Preference given to freelancers who can complete the project within 24-48 hours and who have R and Random Forest experience. You will need to be very familiar with Random Forests and R as I am not and can not provide much assistance.
Essentially, I am looking for an small enhancement of the Random Forest process in the R GUI called Rattle. From what I can tell by looking at the R Add-In called Party, there are a number of functions included which might mean adding perhaps 5-15 additional lines of code to what I already have (although I could certainly be off on that estimate).

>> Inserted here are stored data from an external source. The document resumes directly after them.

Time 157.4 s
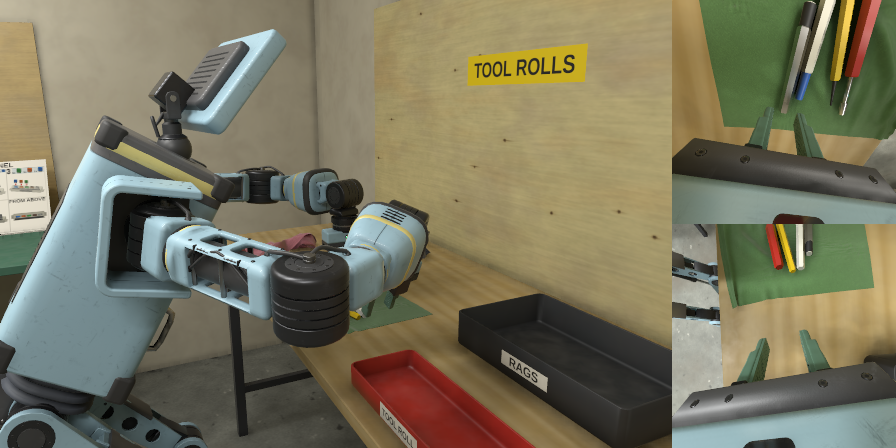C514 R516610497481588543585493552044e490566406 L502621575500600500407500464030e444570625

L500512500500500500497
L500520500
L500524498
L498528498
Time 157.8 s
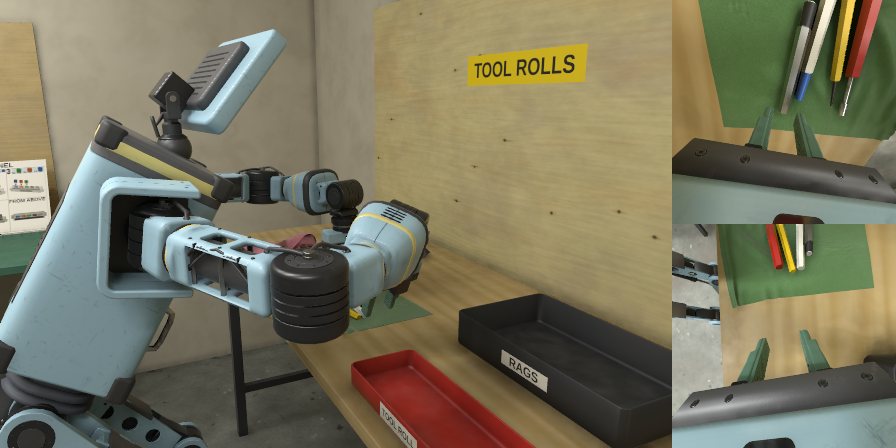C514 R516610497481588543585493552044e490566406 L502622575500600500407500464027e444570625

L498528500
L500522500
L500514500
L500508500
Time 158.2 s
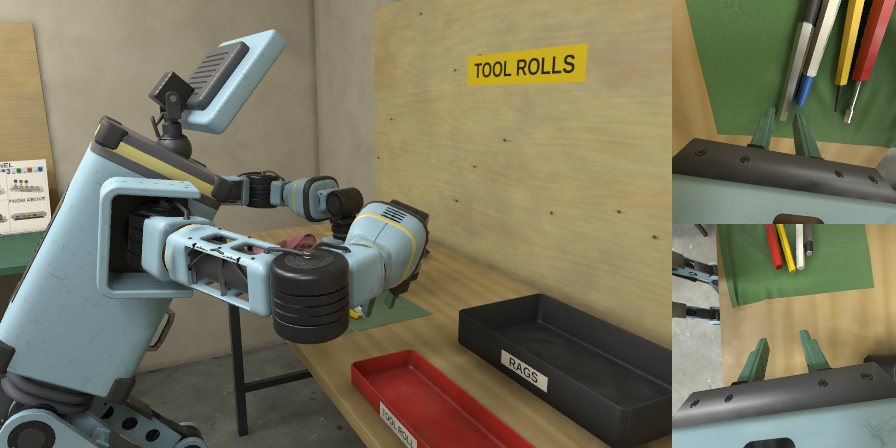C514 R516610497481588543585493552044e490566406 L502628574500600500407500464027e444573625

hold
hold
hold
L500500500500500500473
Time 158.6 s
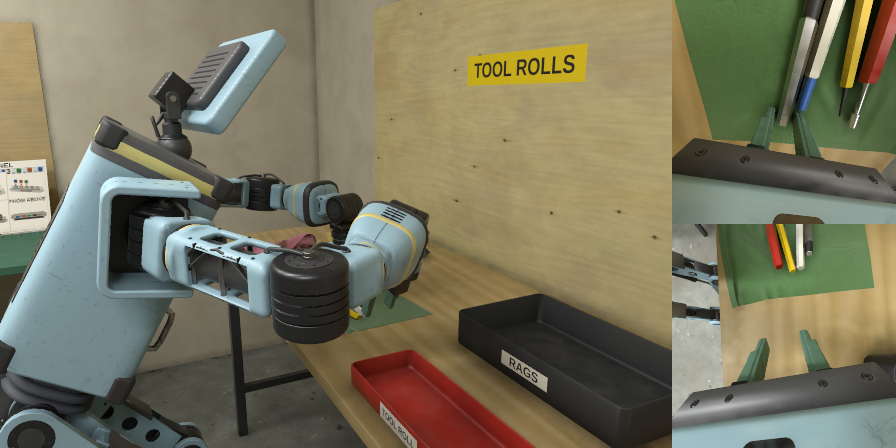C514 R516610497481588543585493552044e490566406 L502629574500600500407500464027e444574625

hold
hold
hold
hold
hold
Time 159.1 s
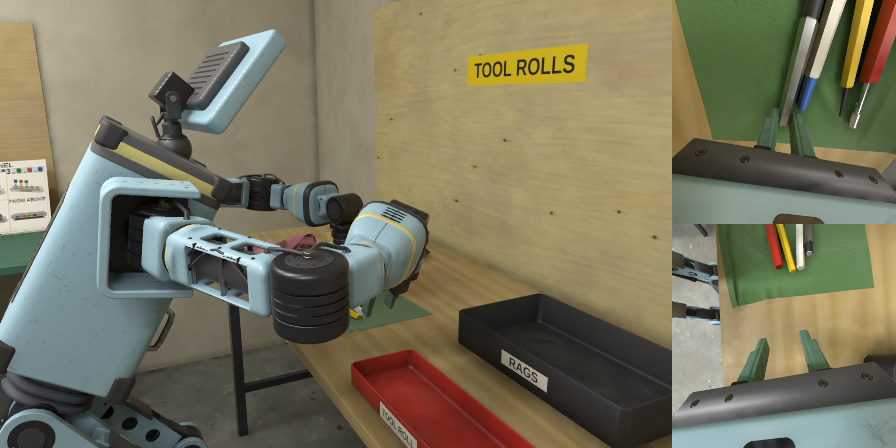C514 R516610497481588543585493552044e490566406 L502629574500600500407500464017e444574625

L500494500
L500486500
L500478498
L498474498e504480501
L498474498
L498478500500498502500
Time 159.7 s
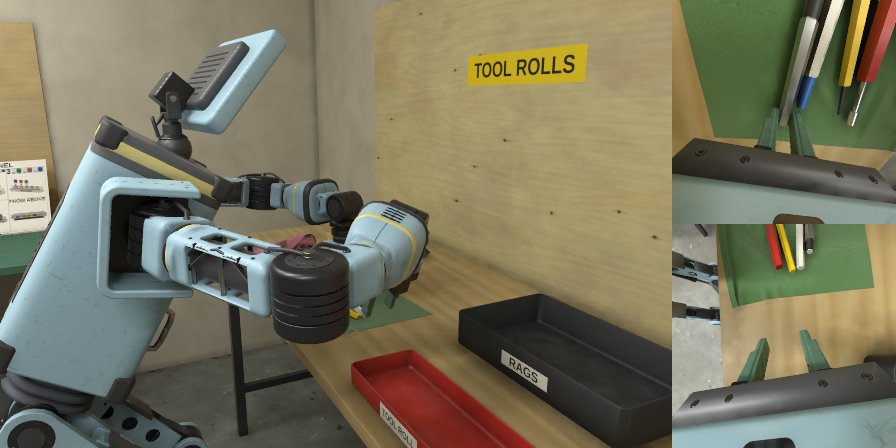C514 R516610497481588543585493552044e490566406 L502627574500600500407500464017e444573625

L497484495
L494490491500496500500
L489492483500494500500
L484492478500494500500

Using the R GUI called Rattle, I can easily select my dataset (see below) and choose a single Y, as well as the random seed, and choose the ratio of training to testing data. Next, I execute the RF (Random Forest) model choosing only the number of trees (default is 500) and the number of predictors (default is the integer of the square root of m total predictors). From this, R (through Rattle's code) gives me the Out-of-Bag Error and the traditional 2x2 classification grid for both training and testing data. Not including the 5 seconds it takes R to run the code, I can set up this scenario from scratch in less than 1 minute. Due to Rattle’s limitations, I can only execute for a single Y at a time. This issue, as well as the inability to aggregate those Out-of-Bag results, is my problem.
The algorithm above is outlined very succinctly at [url removed, login to view]~dzeng/BIOS740/[url removed, login to view] on the first page under the title “The algorithm” and is covered in the listed points 1, 2, 3 and 1. Essentially, what I need done is the very next point they list that says:
2. Aggregated the OOB predictions. (On the average, each data point would be out-of-bag around 36% of the times, so aggregate these predictions.) Calculate the error rate, and call it the OOB estimate of error rate.
However, as I am really after the PPV (Positive Prediction Value - i.e. where a 1 is predicted for Yn) and not the global OOB error (due to my data being skewed towards y-values of 0) of the models, I am more interested in the raw prediction counts so I can calculate error rates myself.
I will supply a CSV data sample of ~4000 observations (~50/50 training/testing split) with multiple binary Y's and multiple binary X's and one continuous X (an integer ranging from 0 to ~30) for each observation. I can even supply the R code from Rattle for the procedure I am currently using.
I would like your R code to be able to accept the following inputs from me:
-observations in the format: Observation #, Y1…Yn, X1…Xm
-random seed value
-number of trees value (default is 500)
-number of predictors to be randomly sampled (default is the integer of the square root of m total predictors)
-number of rows at bottom of data list for holdout data (to be scored each round)
-number of rounds (which will be ~1,000 – 1,000,000)
I would like your R code to be able to supply the following outputs to me:
-CSV file with full original data plus the aggregated OOB prediction totals (for both training and testing data) for each observation for each Y (i.e. the number of times the OOB prediction was 0 for each observation for each Y and the number of times the OOB prediction was 1 for each observation for each Y)
If you happen to be aware of an open source R GUI that will already do all of the above for me (and that I can understand and use), you can just help me install it and will not need to supply the R code. As long as it works for me, the project will be considered completed.